171 Интересны следующие отзывы о кинчжоуских укреплениях. Покойный адмирал Макаров осматривал подробно кинчжоуские позиции и остался ими очень доволен. — Вы окопались тут, как у Плевны! Это настоящая Плевна! — сказал он. Замечательно то, что и японцы, завладев кинчжоускими укреплениями, назвали их тоже Плевной, но добавляли, что у русских не доставало только Осман-паши. Комендант крепости генерал Смирнов сказал, когда он подробно ознакомился с кинчжоускими позициями: — Это настоящие Фермопилы! Он не ошибся. Защитники позиций оказались достойными имени увековеченного Леонида. Но если назвать кинчжоуские позиции Фермопилами, то генералу Фоку бесспорно принадлежит тоже бессмертная слава, но разве только слава Эфиальта. Наместник адмирал Алексеев, осмотрев всю позицию, телефонную станцию и блиндированные колодцы (их было вырыто целых пять — все было рассчитано на упорную оборону), остался всем очень доволен. — Вы доказали, — обратился он к полковнику Третьякову и инженеру Шварцу, — что в трудные минуты можно сделать даже невозможное! Когда окопы и редуты были закончены, то генерал Фок осмотрел их и сказал вышепомянутым строителям позиции: — Вот это так! Теперь я берусь защищать эти позиции даже без артиллерии! Но как он защищал их на деле, это мы уже знаем. Хотя бы дал другим возможность защищать!

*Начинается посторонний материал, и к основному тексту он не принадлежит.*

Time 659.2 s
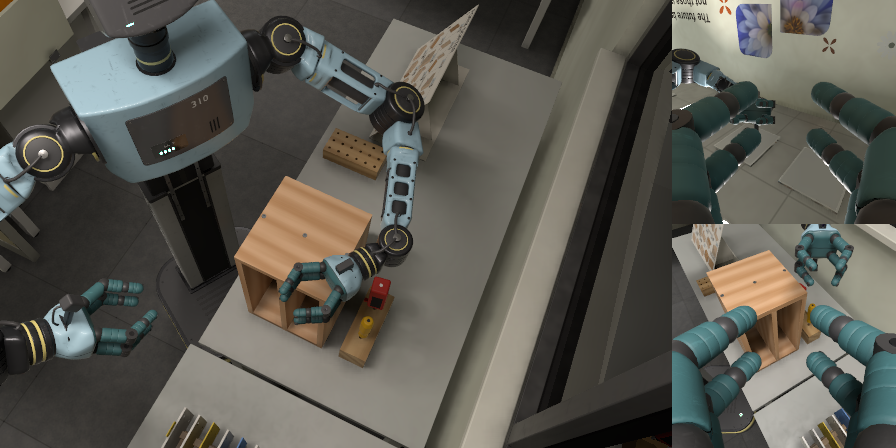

172 Ему не поверили, но после рассказывали и про другие такие же случаи, даже японские солдаты иногда надевали шинели с наших убитых, чтобы этим обмануть наши передовые цепи.
173 Отмечаю этот факт как иллюстрацию наших порядков: человека, оказавшего действительные услуги защите крепости, приходилось посылать на позиции для того, чтобы представить его к небольшой награде. Между тем сам генерал Стессель награждал своих штабных и прочих присных, не требуя от них действительных заслуг.